In the finished film, we’re presented with supposedly real footage recovered from the home of Malcom Johnson (Wayans). The recordings themselves depict a series of unexplainable events that begin to plague his home when Kisha Davis (Essence Atkins) decides to move in, with the couple slowly realizing that the difficulties of a shared life are no match for demonic shenanigans.

In practice, this means that viewers are subjected to a series of familiar scares subverted by wacky hijinks, with the flick featuring everything from a humorous recreation of the iconic fan-camera from Paranormal Activity 3 to bizarre dance numbers replacing Katy’s late-night trances from Oren Peli’s original movie.

Your enjoyment of these antics will obviously depend on how accepting you are of Wayans’ patented brand of crass comedy. From advanced potty humor to some exaggerated racial commentary – including a clever moment where Malcom actually attempts to move out of the titular haunted house because he’s not white enough to deal with the haunting – it’s not all that surprising that the flick wound up with a 10% rating on Rotten Tomatoes despite making a killing at the box office.

However, while this isn’t my preferred kind of humor, I think the inherent limitations of Found Footage ended up curtailing the usual excesses present in this kind of parody, with the filmmakers being forced to focus on character-based comedy and a smaller scale story. This is why I mostly appreciate the love-hate rapport between Kisha and Malcom even if it wouldn’t translate to a healthy relationship in real life.

Of course, the jokes themselves can also be pretty entertaining on their own, with cartoony gags like the ghost getting high with the protagonists (complete with smoke-filled invisible lungs) and a series of silly The Exorcist homages towards the end of the movie. The major issue here is that these legitimately funny and genre-specific jokes are often accompanied by repetitive attempts at low-brow humor that you could find in any other cheap comedy.

Not a good idea.

Not only are some of these painfully drawn out “jokes” incredibly unfunny, but they can also be remarkably offensive in some cases. There are some pretty insensitive allusions to sexual assault here, as well as a collection of secondary characters defined by negative racial stereotypes (even though I chuckled heartily when the Latina maid was revealed to have been faking her poor English the entire time).

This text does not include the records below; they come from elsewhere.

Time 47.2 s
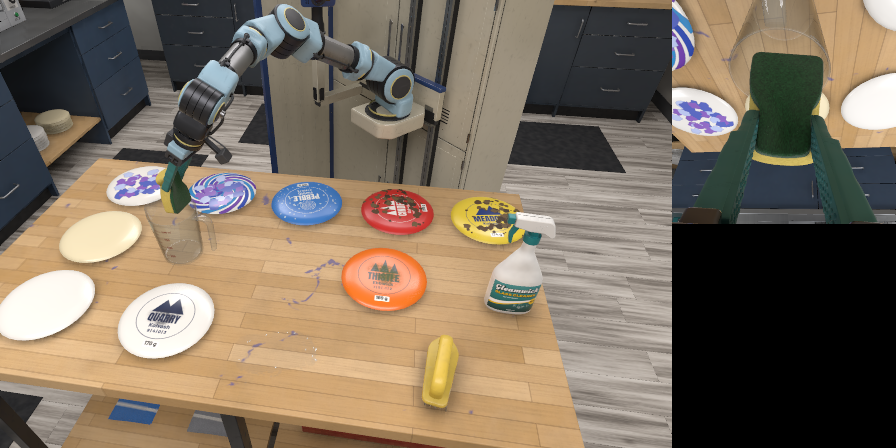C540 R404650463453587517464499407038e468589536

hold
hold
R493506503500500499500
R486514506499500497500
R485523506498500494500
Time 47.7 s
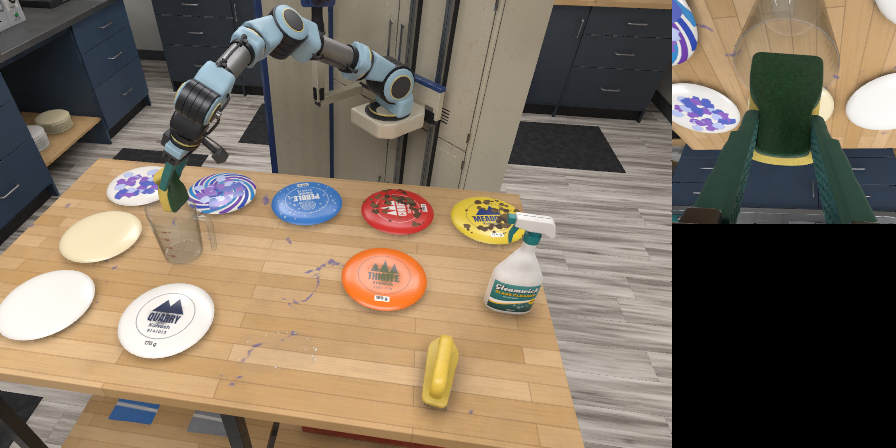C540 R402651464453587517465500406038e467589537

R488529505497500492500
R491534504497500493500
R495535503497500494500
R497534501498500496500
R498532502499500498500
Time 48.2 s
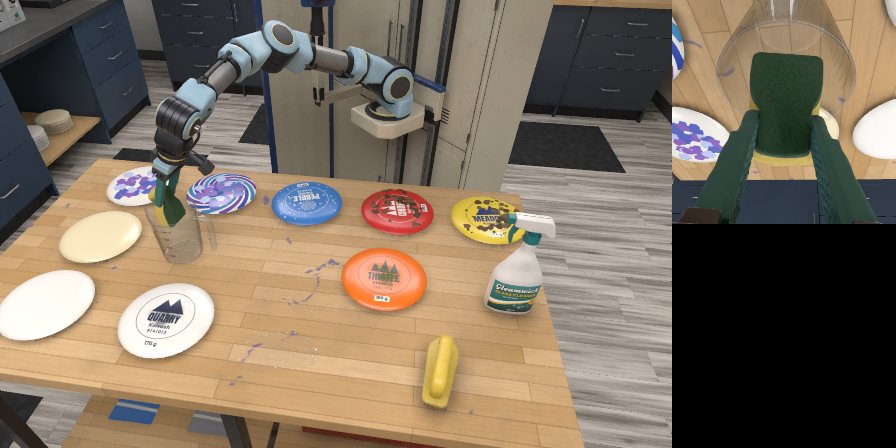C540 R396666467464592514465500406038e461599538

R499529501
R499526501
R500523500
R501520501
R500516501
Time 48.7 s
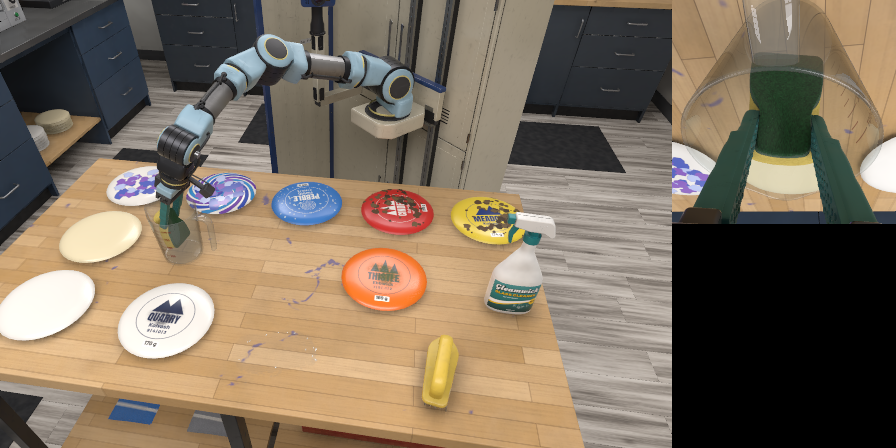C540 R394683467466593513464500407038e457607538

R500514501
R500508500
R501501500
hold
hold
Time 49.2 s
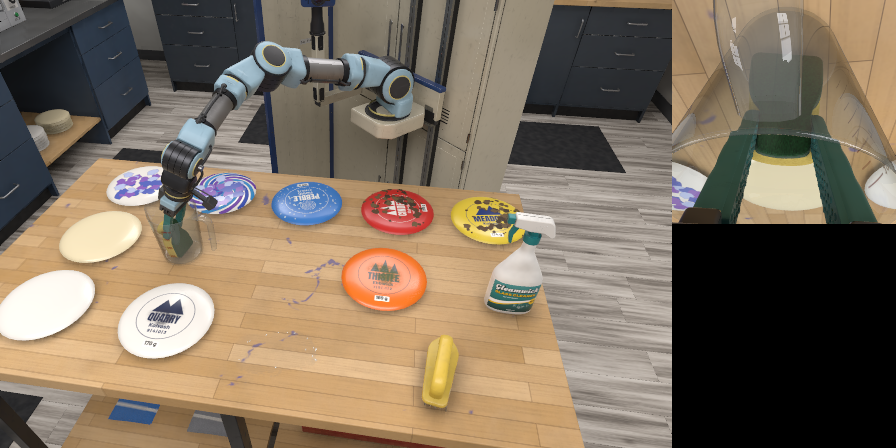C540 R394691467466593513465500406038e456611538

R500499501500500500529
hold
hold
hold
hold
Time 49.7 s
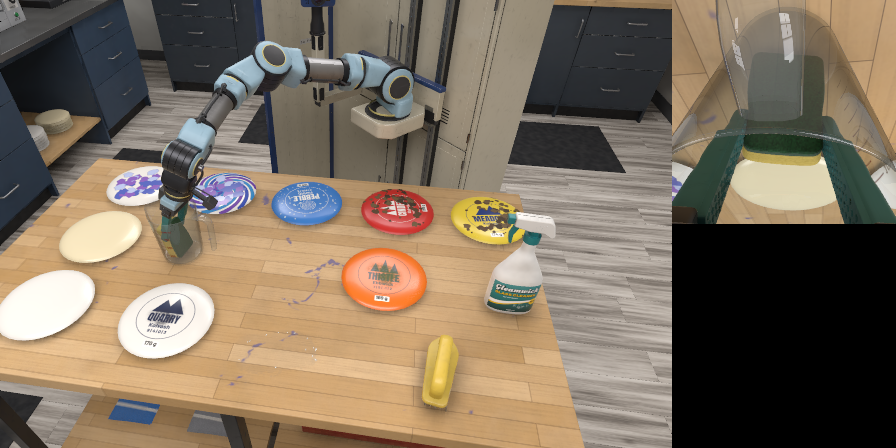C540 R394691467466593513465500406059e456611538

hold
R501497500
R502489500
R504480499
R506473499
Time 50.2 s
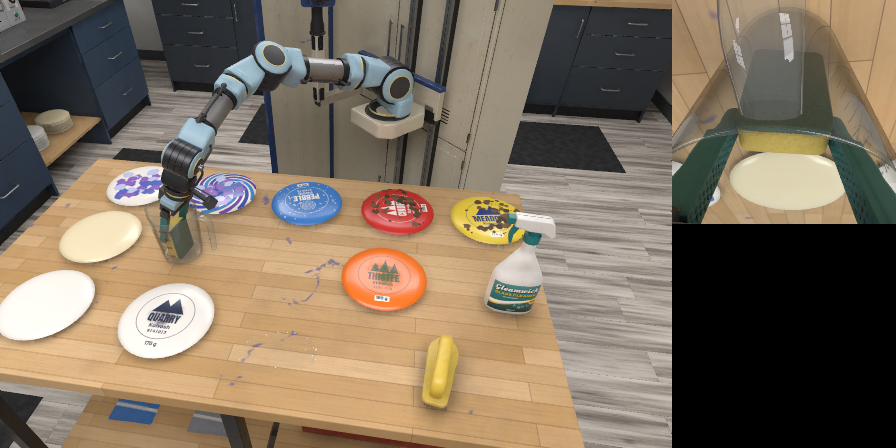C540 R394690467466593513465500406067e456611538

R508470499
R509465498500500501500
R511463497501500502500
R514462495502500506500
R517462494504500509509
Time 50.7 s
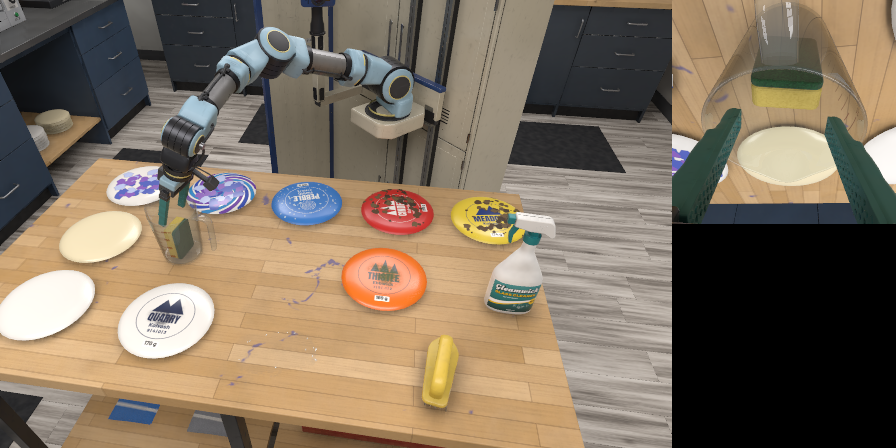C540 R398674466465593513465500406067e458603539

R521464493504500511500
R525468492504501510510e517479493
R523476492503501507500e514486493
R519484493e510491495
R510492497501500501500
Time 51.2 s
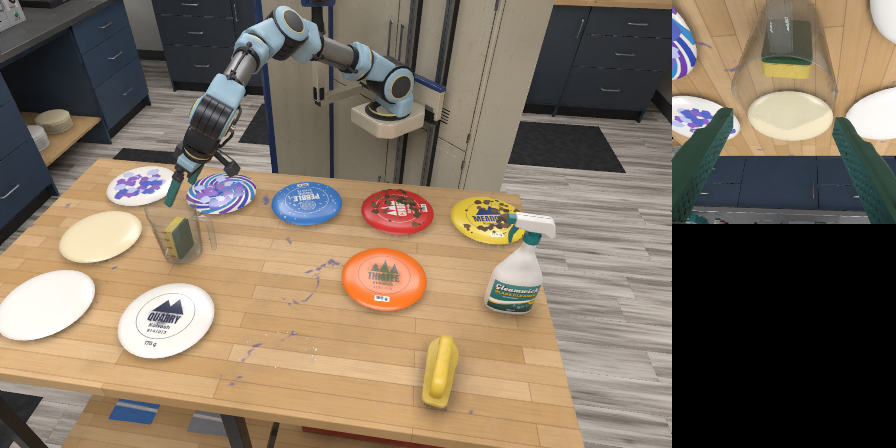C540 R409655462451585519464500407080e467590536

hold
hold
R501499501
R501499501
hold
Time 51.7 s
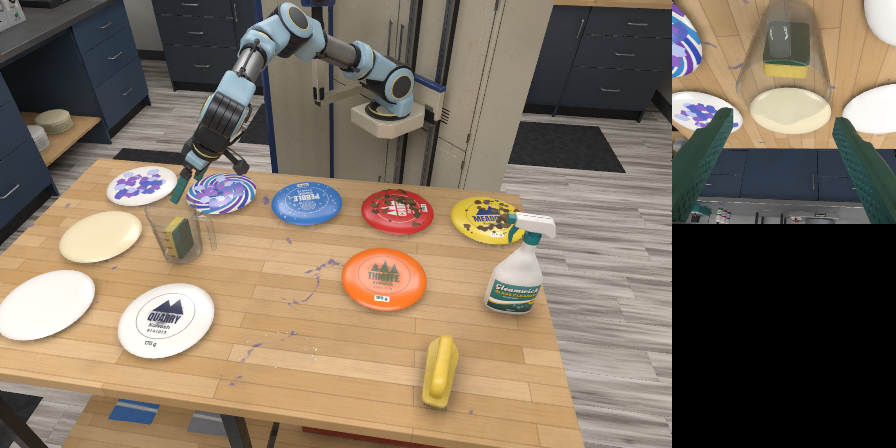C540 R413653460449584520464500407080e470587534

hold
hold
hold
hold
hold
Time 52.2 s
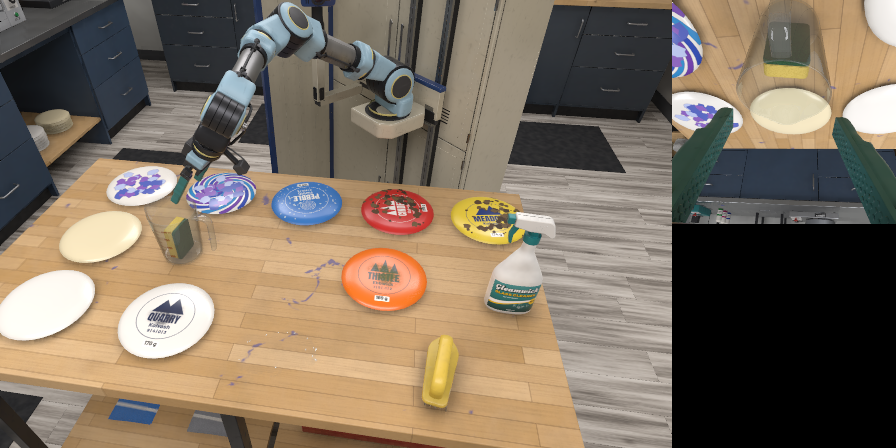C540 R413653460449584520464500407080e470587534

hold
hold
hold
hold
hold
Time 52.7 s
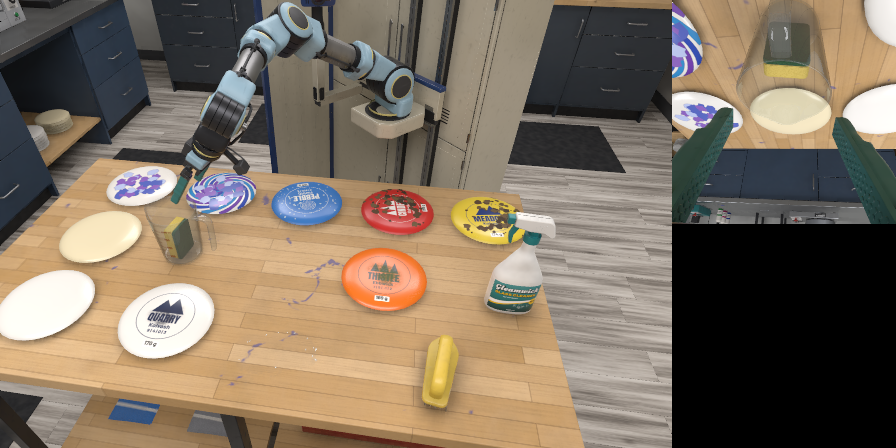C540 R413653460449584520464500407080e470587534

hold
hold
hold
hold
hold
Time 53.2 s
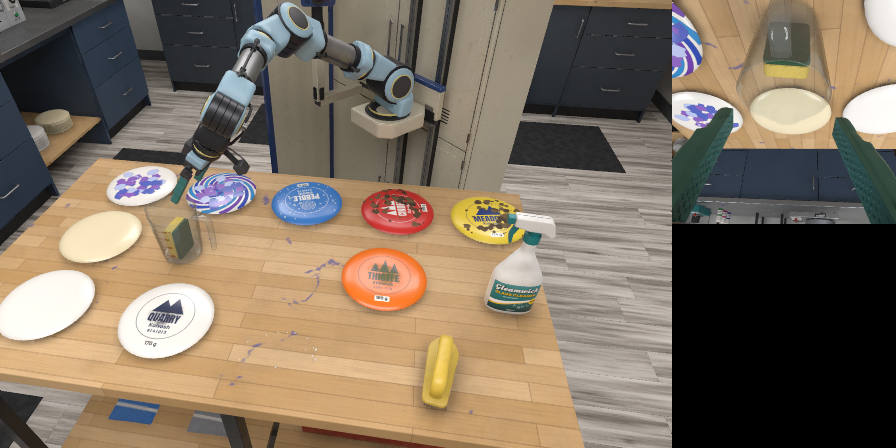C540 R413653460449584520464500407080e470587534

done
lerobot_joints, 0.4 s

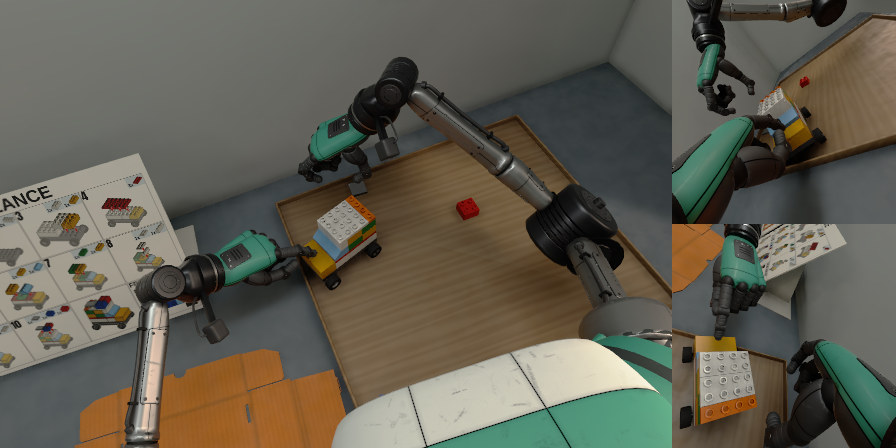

Cinephiles often claim that increasingly sloppy writing led to audiences giving up on spoof movies, but the fact is that many of the more beloved examples of the genre contain some of the same issues as later films like A Haunted House – it’s just that we as an audience have (mostly) grown up and are now demanding more from our comedy. However, this isn’t the case everywhere, as – much like the Elves from Lord of the Rings – spoof movies never really died, they simply diminished.

A Haunted House made so much money that they immediately started working on a second one that released the following year (to even worse reviews), and the same team would later collaborate once again on yet another spoof, 50 Shades of Black. This kind of film clearly still exists and still makes a lot of money (especially here in Brazil), they just don’t have the same cultural impact that they used to in a pre-social-media-humor world.

At the end of the day, A Haunted House is no comedic masterpiece, failing to live up to the laugh-out-loud thrills of films like Scary Movie 3, but it’s also not the trainwreck that most critics made it out to be back in 2013. Comedy is extremely subjective, and while the raunchy humor behind this flick definitely isn’t for everyone, I still think that this satirical romp is mostly harmless fun that might entertain Found Footage fans that don’t take themselves too seriously.